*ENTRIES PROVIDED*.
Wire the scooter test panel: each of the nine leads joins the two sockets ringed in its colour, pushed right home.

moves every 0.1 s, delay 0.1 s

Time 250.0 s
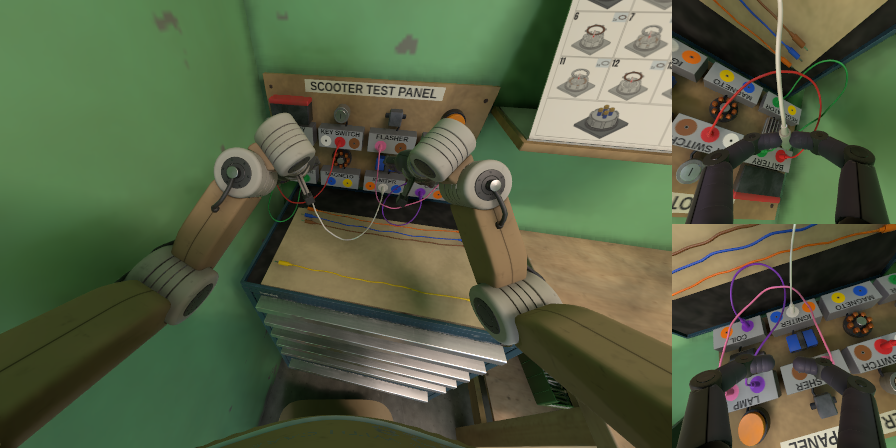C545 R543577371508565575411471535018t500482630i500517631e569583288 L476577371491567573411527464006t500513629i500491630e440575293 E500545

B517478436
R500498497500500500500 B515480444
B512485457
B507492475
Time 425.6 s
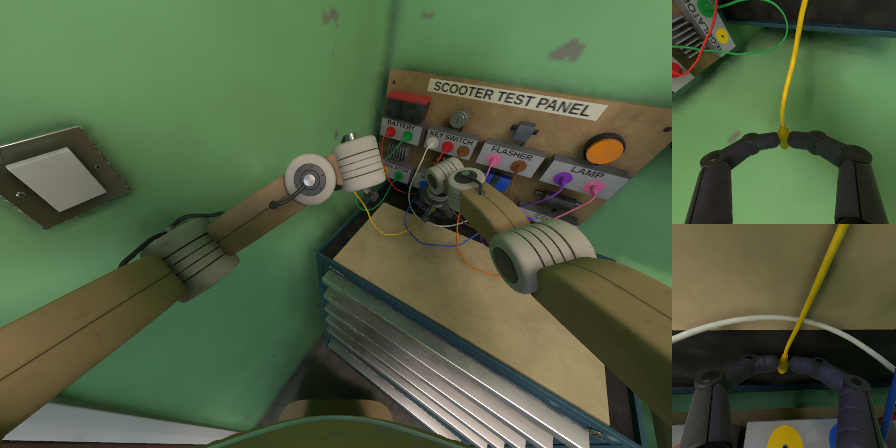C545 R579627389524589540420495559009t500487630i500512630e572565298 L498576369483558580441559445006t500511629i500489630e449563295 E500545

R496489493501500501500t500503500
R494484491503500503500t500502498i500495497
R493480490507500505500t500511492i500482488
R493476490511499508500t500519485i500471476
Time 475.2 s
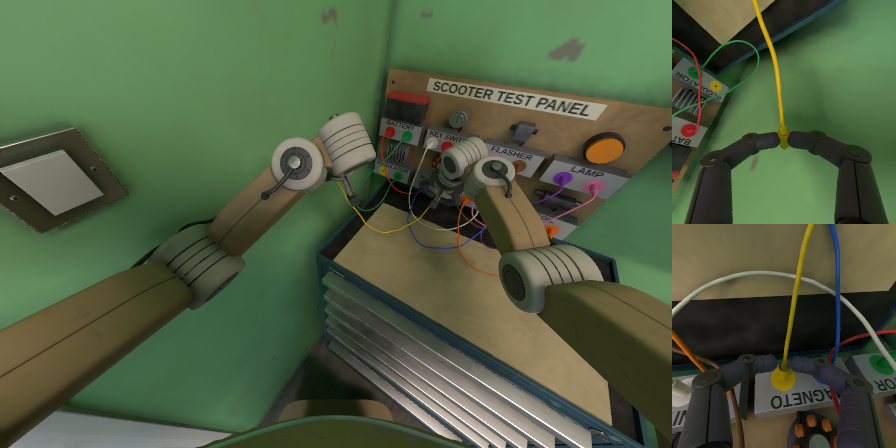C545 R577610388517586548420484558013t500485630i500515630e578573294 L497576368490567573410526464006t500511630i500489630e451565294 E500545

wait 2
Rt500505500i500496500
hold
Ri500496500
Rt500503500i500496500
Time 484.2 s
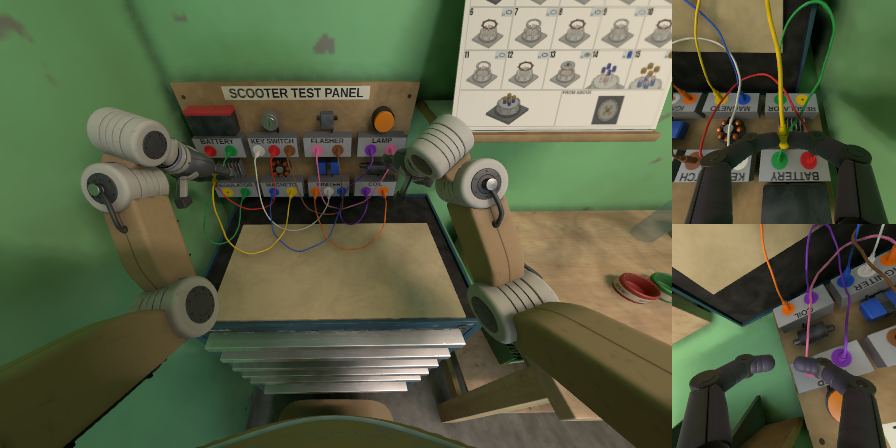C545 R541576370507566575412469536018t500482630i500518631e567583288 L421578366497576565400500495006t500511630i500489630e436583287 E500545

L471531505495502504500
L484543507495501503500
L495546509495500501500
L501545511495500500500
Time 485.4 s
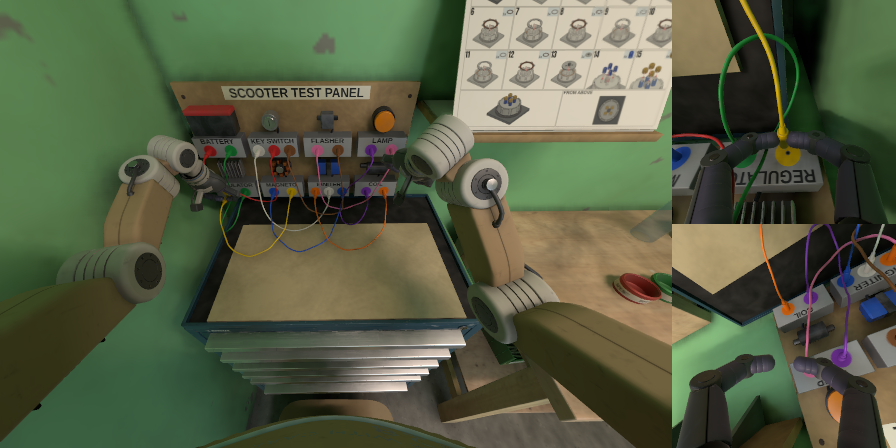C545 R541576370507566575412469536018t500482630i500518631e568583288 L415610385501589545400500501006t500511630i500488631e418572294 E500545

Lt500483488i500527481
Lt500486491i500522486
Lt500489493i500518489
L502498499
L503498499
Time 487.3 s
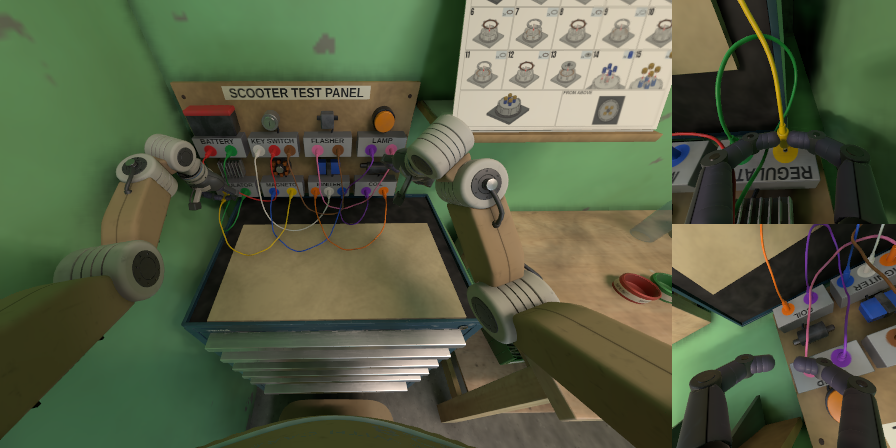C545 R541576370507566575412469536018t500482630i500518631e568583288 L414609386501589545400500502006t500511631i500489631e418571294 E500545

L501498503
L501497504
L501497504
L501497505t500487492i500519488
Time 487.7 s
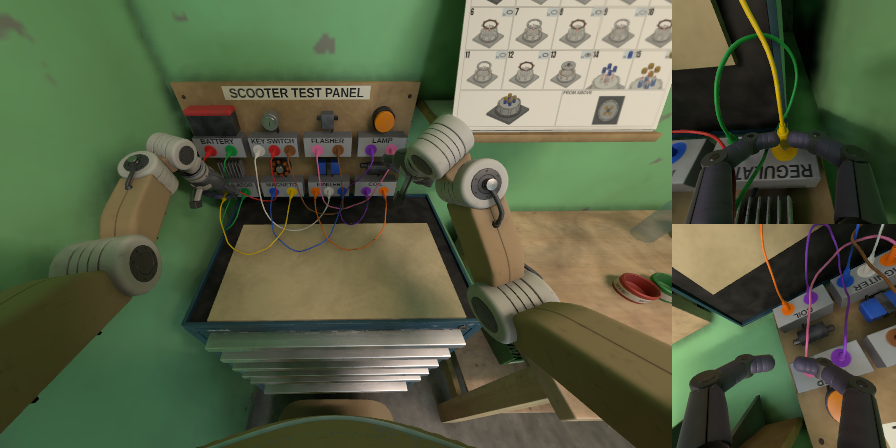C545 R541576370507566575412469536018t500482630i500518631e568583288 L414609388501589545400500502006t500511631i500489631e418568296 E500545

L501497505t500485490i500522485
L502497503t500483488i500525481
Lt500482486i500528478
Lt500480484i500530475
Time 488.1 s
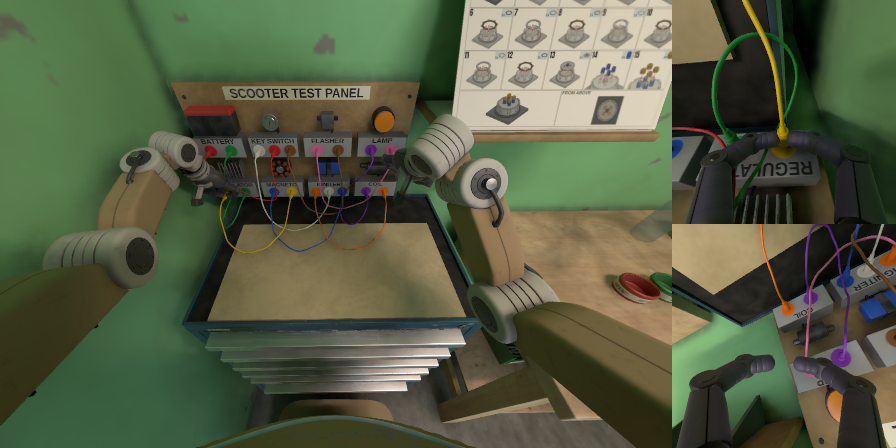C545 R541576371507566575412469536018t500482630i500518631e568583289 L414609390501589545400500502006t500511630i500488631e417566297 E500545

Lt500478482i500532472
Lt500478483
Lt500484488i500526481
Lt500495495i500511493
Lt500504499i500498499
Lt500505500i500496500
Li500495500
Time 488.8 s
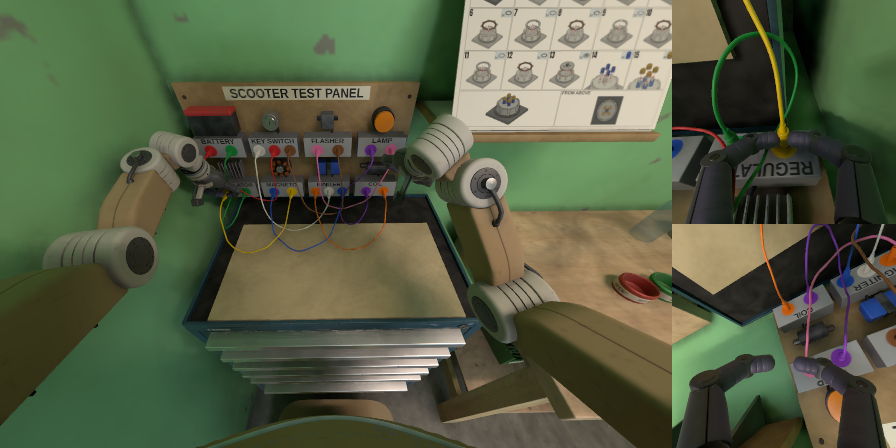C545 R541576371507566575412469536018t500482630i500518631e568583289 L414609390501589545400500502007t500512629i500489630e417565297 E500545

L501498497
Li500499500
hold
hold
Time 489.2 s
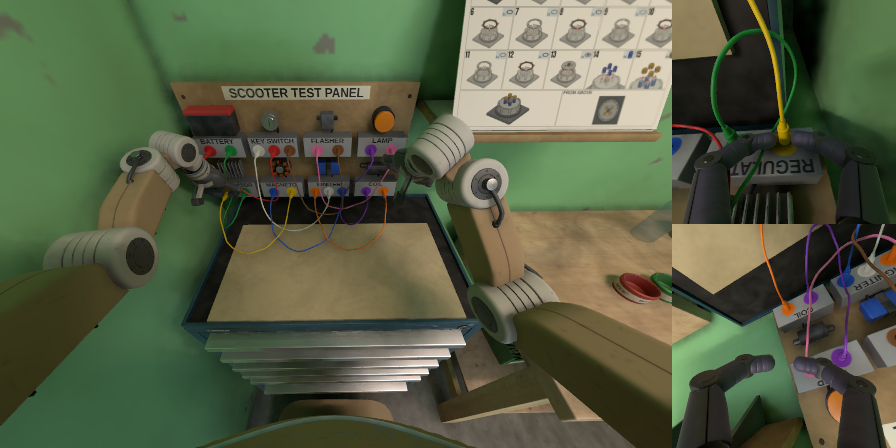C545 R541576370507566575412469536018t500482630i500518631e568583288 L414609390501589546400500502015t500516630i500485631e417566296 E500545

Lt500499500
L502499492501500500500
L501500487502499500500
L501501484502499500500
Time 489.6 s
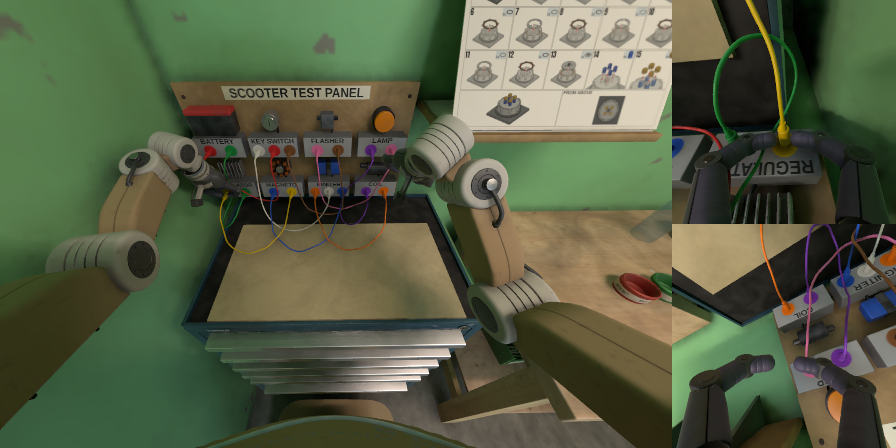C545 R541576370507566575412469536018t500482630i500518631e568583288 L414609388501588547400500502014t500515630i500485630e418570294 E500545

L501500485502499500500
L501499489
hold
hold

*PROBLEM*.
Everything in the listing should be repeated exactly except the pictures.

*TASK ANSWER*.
Wire the scooter test panel: each of the nine leads joins the two sockets ringed in its colour, pushed right home.

moves every 0.1 s, delay 0.1 s

Time 250.0 s
C545 R543577371508565575411471535018t500482630i500517631e569583288 L476577371491567573411527464006t500513629i500491630e440575293 E500545

B517478436
R500498497500500500500 B515480444
B512485457
B507492475
Time 425.6 s
C545 R579627389524589540420495559009t500487630i500512630e572565298 L498576369483558580441559445006t500511629i500489630e449563295 E500545

R496489493501500501500t500503500
R494484491503500503500t500502498i500495497
R493480490507500505500t500511492i500482488
R493476490511499508500t500519485i500471476
Time 475.2 s
C545 R577610388517586548420484558013t500485630i500515630e578573294 L497576368490567573410526464006t500511630i500489630e451565294 E500545

wait 2
Rt500505500i500496500
hold
Ri500496500
Rt500503500i500496500
Time 484.2 s
C545 R541576370507566575412469536018t500482630i500518631e567583288 L421578366497576565400500495006t500511630i500489630e436583287 E500545

L471531505495502504500
L484543507495501503500
L495546509495500501500
L501545511495500500500
Time 485.4 s
C545 R541576370507566575412469536018t500482630i500518631e568583288 L415610385501589545400500501006t500511630i500488631e418572294 E500545

Lt500483488i500527481
Lt500486491i500522486
Lt500489493i500518489
L502498499
L503498499
Time 487.3 s
C545 R541576370507566575412469536018t500482630i500518631e568583288 L414609386501589545400500502006t500511631i500489631e418571294 E500545

L501498503
L501497504
L501497504
L501497505t500487492i500519488
Time 487.7 s
C545 R541576370507566575412469536018t500482630i500518631e568583288 L414609388501589545400500502006t500511631i500489631e418568296 E500545

L501497505t500485490i500522485
L502497503t500483488i500525481
Lt500482486i500528478
Lt500480484i500530475
Time 488.1 s
C545 R541576371507566575412469536018t500482630i500518631e568583289 L414609390501589545400500502006t500511630i500488631e417566297 E500545

Lt500478482i500532472
Lt500478483
Lt500484488i500526481
Lt500495495i500511493
Lt500504499i500498499
Lt500505500i500496500
Li500495500
Time 488.8 s
C545 R541576371507566575412469536018t500482630i500518631e568583289 L414609390501589545400500502007t500512629i500489630e417565297 E500545

L501498497
Li500499500
hold
hold
Time 489.2 s
C545 R541576370507566575412469536018t500482630i500518631e568583288 L414609390501589546400500502015t500516630i500485631e417566296 E500545

Lt500499500
L502499492501500500500
L501500487502499500500
L501501484502499500500
Time 489.6 s
C545 R541576370507566575412469536018t500482630i500518631e568583288 L414609388501588547400500502014t500515630i500485630e418570294 E500545

L501500485502499500500
L501499489
hold
hold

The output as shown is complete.